Without vDSO, libc still works; however, it is expected that some system
call functions (e.g. gettimeofday, clock_gettime) will show degraded
performance.
Fix this by relocating vDSO to another address (if supported by the
kernel) instead of erasing it from auxv entirely.
Since this is a potentially risky change, this behaviour is hidden
behind the "WINEPRELOADREMAPVDSO" environment variable. To activate the
behaviour, the user needs to set "WINEPRELOADREMAPVDSO=on-conflict".
After sufficient testing has been done via staging process, the new
behaviour could be the default and the environment variables removed.

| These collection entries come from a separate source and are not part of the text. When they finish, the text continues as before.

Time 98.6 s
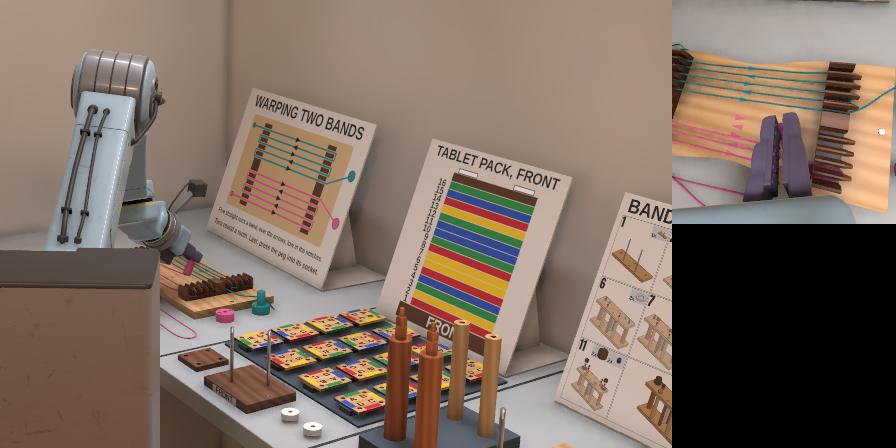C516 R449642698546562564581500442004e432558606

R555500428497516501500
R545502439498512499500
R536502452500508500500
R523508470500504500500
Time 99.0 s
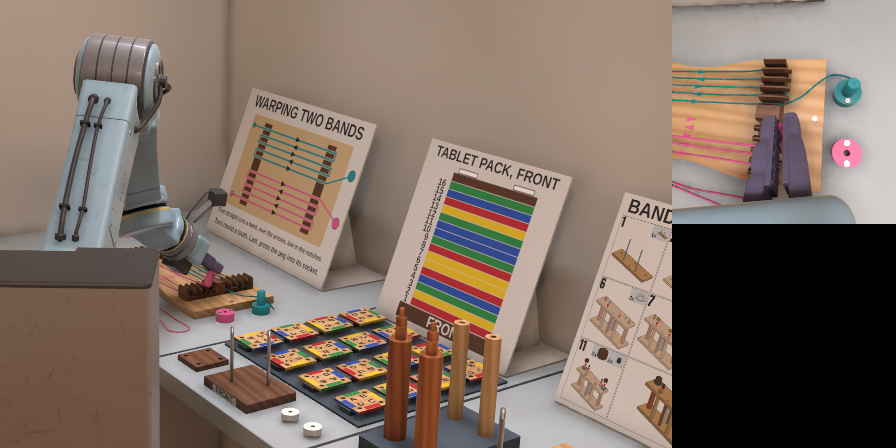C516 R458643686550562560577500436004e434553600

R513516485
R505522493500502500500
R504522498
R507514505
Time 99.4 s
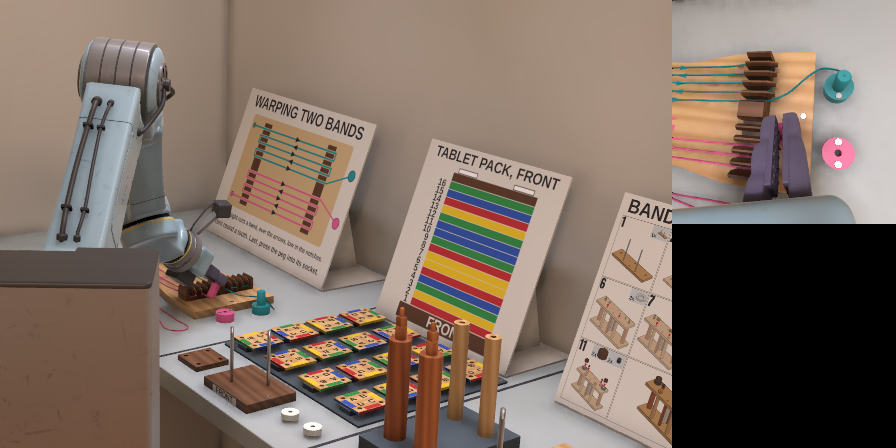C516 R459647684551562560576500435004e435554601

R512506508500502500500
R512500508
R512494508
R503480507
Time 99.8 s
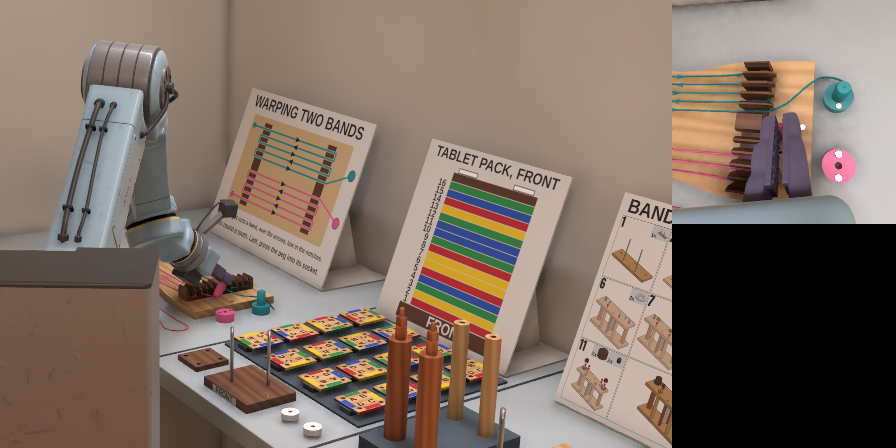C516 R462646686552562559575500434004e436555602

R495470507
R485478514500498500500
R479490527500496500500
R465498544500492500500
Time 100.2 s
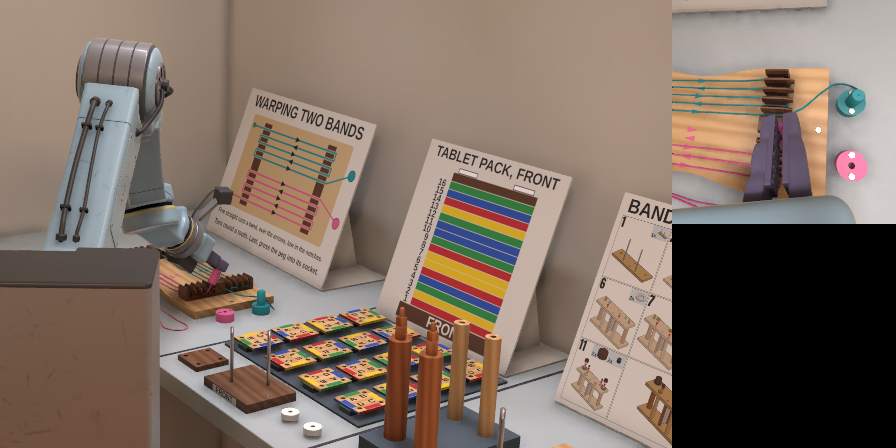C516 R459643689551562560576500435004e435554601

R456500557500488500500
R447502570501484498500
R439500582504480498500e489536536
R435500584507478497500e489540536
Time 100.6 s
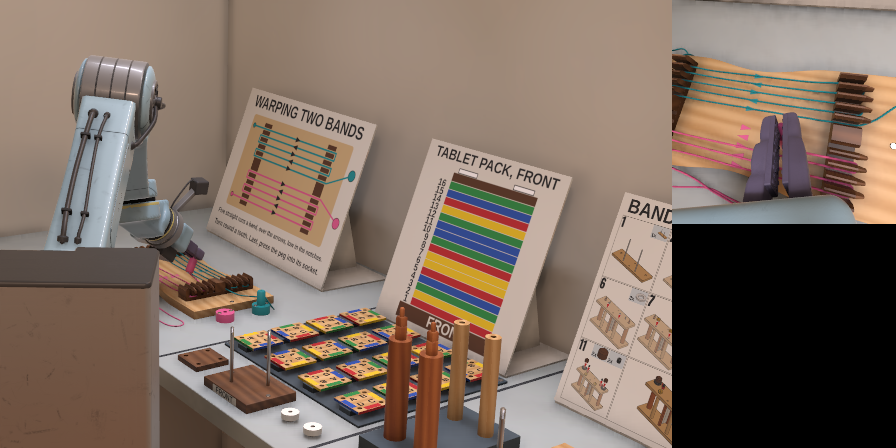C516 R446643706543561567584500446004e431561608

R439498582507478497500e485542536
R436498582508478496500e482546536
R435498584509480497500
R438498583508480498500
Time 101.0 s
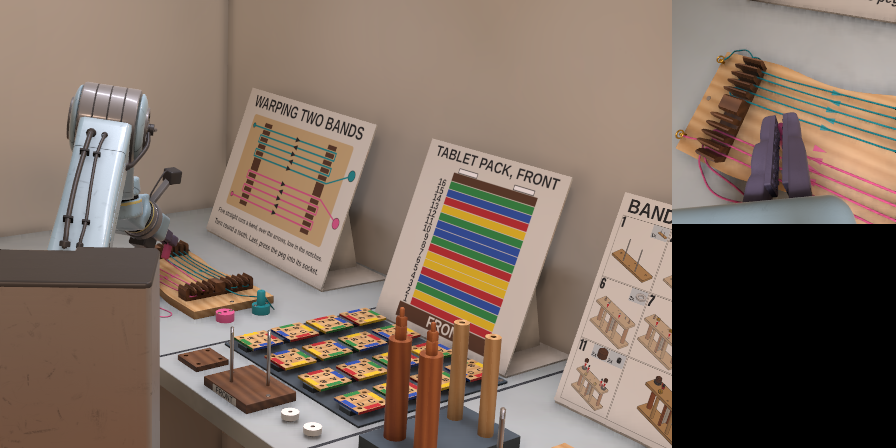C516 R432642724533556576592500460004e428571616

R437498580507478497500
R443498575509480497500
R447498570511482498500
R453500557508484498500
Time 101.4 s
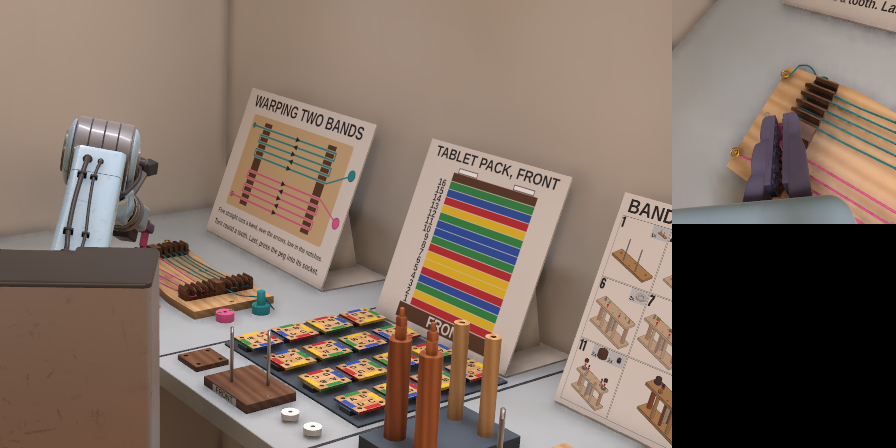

Wine-Bug: https://bugs.winehq.org/show_bug.cgi?id=52313
Signed-off-by: Jinoh Kang <jinoh.kang.kr at gmail.com>
---
Notes:
v1 -> v2:
- s/offset/delta/g
- remap_vdso()
- significantly improve kernel vdso_mremap() support detection logic
- add comments
- only modify AT_SYSINFO* if it's in vDSO range
- guard against vdso_start + vdso_size overflow
- remove erroneous MAP_GROWSDOWN
- fix remap_multiple_vmas() when revert = 1
- some refactoring
v3 -> v4:
- add/edit some comments and documentation
- explain why reading /proc/self/maps is necessary for identifying vDSO
in comments
- change code style to match the rest
- decompose find_remap_area into find_vma_envelope_range and
check_remap_policy
loader/preloader.c | 580 ++++++++++++++++++++++++++++++++++++++++++++-
1 file changed, 577 insertions(+), 3 deletions(-)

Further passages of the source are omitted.